L'île des gauchers / Alexandre Jardin
"L'île des Gauchers" de Alexandre Jardin
(Edition Gallimard - 1ère édition 1995/ Collection Folio n°2912 -2003 )
Ce livre étonnant pose l'une des questions les plus essentielles de la vie des humains : comment fait-on pour aimer ?

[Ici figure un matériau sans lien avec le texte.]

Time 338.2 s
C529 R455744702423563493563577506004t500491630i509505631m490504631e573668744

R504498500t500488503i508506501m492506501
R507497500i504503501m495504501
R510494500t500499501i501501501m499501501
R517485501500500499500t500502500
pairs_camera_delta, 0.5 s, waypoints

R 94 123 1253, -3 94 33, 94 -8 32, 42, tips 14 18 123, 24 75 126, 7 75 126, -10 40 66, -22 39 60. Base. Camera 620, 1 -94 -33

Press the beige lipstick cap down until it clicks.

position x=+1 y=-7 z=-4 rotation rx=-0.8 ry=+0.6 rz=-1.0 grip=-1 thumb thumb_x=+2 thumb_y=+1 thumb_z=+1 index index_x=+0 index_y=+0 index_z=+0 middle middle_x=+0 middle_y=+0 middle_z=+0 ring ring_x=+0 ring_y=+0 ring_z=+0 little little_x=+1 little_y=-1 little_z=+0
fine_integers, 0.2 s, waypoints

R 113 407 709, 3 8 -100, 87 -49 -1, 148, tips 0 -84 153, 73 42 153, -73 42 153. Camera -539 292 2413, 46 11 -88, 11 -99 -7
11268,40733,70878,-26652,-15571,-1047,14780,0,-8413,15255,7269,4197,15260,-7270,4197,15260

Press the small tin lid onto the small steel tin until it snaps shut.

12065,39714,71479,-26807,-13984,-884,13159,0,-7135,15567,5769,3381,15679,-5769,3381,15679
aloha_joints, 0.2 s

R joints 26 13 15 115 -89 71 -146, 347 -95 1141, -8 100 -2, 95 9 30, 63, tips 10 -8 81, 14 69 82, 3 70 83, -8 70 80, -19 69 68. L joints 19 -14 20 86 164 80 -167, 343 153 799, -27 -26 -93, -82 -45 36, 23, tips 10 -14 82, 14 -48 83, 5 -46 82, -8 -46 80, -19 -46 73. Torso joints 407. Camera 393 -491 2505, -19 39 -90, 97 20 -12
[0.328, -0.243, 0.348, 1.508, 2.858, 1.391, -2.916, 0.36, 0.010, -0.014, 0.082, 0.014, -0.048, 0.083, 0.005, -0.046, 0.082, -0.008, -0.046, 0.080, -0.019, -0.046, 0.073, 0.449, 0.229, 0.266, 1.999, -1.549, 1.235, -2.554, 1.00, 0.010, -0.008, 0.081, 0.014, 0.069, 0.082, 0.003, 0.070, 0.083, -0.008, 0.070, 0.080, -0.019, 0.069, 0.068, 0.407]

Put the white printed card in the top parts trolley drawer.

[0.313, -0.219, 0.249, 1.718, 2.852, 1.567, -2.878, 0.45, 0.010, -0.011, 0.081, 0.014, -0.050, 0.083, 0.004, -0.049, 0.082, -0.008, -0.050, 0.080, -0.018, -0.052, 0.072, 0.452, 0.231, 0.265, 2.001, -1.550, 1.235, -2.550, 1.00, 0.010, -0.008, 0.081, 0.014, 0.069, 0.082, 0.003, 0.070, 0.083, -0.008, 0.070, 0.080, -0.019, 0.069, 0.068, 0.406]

L'histoire de Lord Jeremy Cigogne et de sa femme Emily est une invitation à regarder de plus près notre rapport au plaisir et au présent. Leur voyage vers l'île des Gauchers est une quête vers les sentiments véritables. Sur cette petite île du fin fond du Pacifique que les géographes ignorent, vit une petite communauté où les droitiers sont très peu nombreux. Cette société fondée par des utopistes français en 1885 refonde les rapports entre les humains, des rapports plus tendres, plus vrais. Ils mettent en place une vie basée d'abord sur ce que l'on est avant ce que l'on fait.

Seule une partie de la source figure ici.